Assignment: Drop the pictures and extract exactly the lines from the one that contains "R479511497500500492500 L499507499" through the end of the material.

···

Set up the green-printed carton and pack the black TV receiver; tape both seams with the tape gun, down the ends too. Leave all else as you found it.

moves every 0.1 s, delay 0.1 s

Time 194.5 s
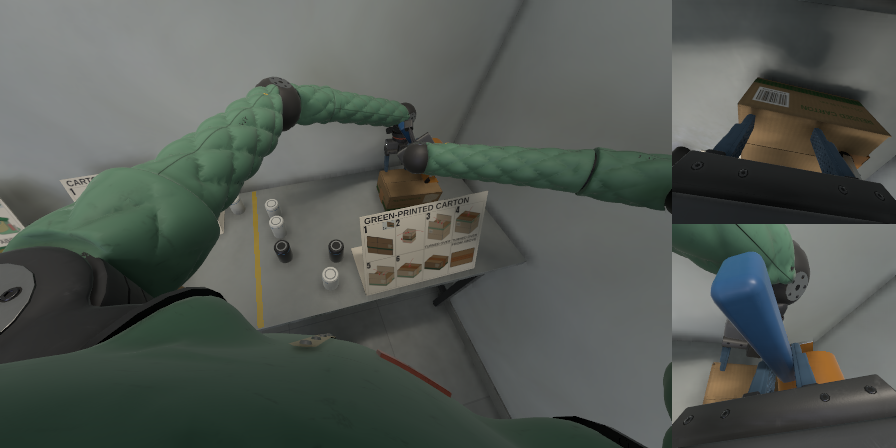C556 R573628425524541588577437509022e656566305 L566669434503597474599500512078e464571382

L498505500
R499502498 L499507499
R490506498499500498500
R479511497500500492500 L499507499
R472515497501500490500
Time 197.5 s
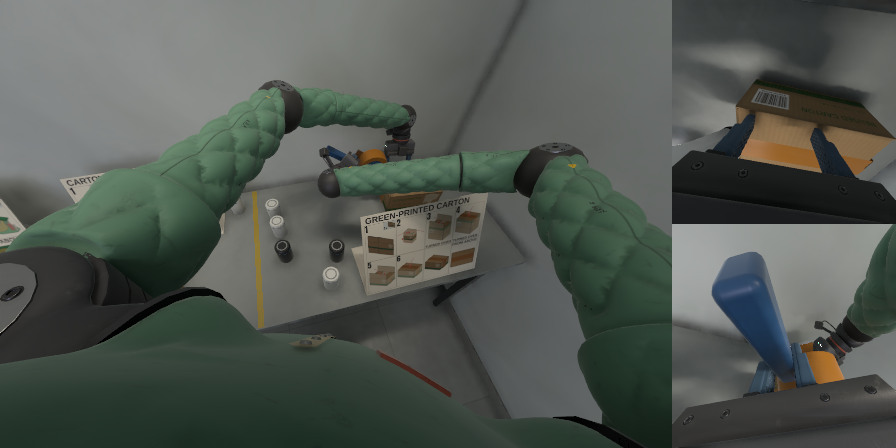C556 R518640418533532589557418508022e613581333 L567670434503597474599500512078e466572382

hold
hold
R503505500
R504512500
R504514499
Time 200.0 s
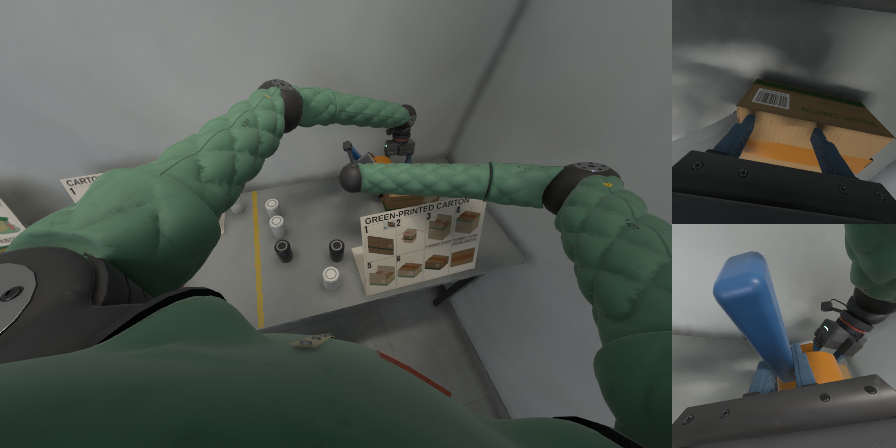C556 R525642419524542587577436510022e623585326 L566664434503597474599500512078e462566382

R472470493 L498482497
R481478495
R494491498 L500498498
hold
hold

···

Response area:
R479511497500500492500 L499507499
R472515497501500490500
Time 197.5 s
C556 R518640418533532589557418508022e613581333 L567670434503597474599500512078e466572382

hold
hold
R503505500
R504512500
R504514499
Time 200.0 s
C556 R525642419524542587577436510022e623585326 L566664434503597474599500512078e462566382

R472470493 L498482497
R481478495
R494491498 L500498498
hold
hold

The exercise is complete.